January 11, 2003

But I wasn't in Footloose

Some network maps I have known and loved:

In the case of the first two maps on this list, the network is created explicity; it only exists because of the opt-in of its members. With the Ryze map, the members signed up and provided their own list of links which were then translated by hand into the network map. And you'd like to think that some amount of free choice was invovled in gaining membership to the sexchart network. In other words, these maps serve as mirrors for the members of the network. You look a the map to see who's connected to you; to find your place in the overall network.
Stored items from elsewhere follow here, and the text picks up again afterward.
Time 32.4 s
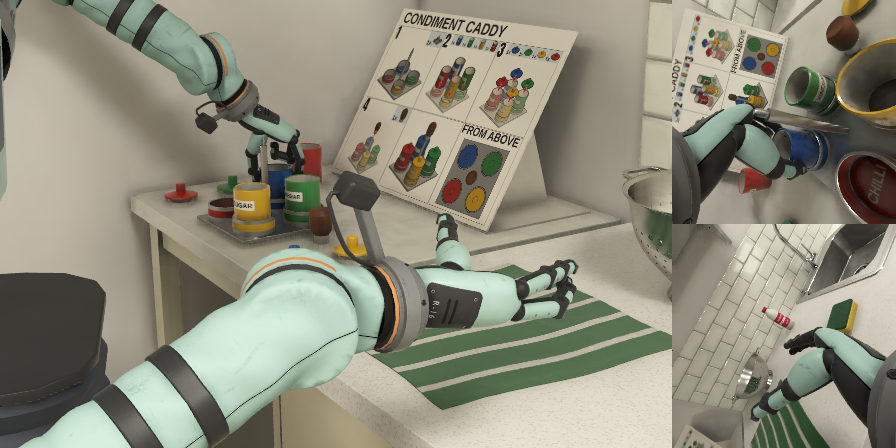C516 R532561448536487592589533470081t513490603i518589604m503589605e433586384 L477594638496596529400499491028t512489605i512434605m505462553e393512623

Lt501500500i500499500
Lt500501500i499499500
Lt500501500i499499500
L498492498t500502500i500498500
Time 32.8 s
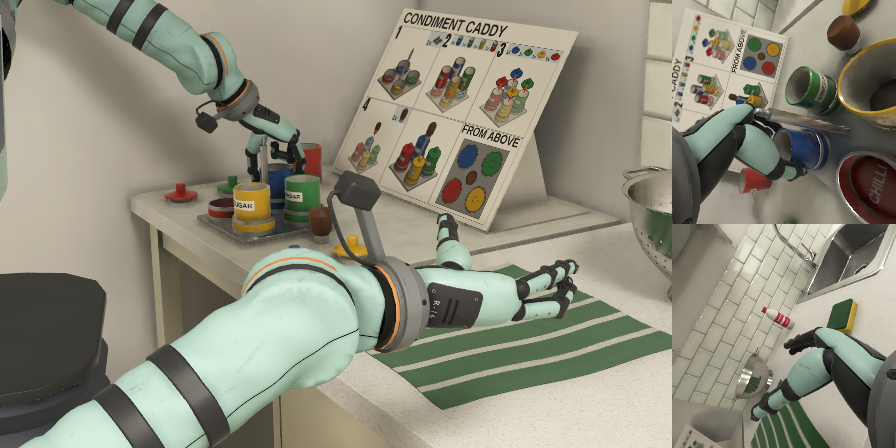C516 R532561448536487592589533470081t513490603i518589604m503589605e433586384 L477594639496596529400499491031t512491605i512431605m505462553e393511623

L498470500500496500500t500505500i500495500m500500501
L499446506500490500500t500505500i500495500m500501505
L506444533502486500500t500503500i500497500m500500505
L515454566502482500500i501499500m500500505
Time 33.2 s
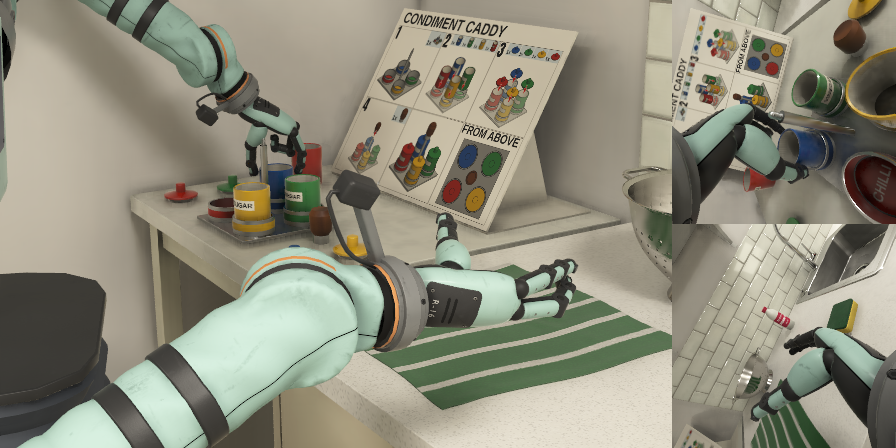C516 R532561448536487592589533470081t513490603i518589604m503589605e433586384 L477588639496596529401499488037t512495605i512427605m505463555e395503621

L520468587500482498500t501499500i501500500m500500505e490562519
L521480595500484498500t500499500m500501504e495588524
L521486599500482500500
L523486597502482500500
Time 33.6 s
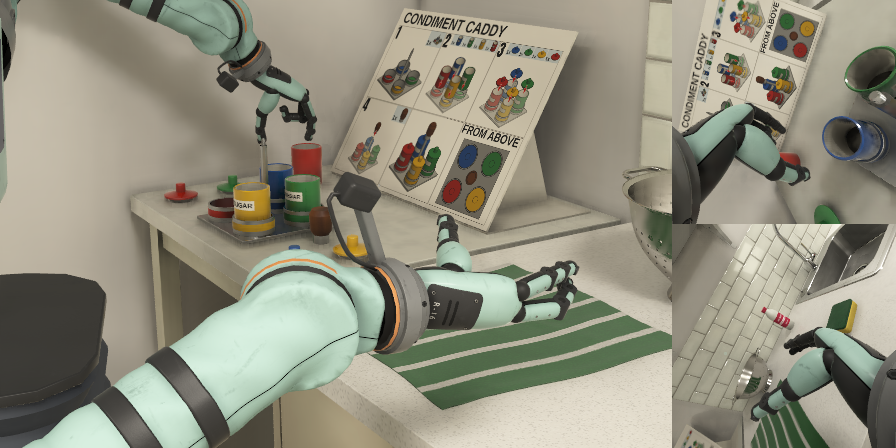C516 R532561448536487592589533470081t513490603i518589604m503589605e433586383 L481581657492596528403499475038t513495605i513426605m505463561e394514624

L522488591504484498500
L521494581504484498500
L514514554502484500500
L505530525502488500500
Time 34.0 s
And, of course, to find out if you accidentally kissed your sister by virtue of the transitive property.

With the second two cases, the creator of the map is trying to uncover the implicit connections of the underlying network. This network isn't created because of the opt-in of its members, but because of the question the creator wanted to answer. So, instead of a mirror, you have a window into the system. And a somewhat hackneyed metaphor.

What if you could automate the creation of these maps such that they didn't rely on explicit opt-in, but also shielded the results from the influence of the creator. For example, maps based on the collaborative filters of Amazon or the All Music Guide. Instead of just seeing lists of "People who liked this also liked" you'd generate a map showing the web of inter-related items. More interestingly, what if DayPop used a similar tool; showing connection between blogs based on the similarity in links that they post.

Well, you'd have a pretty cool map, that's for sure.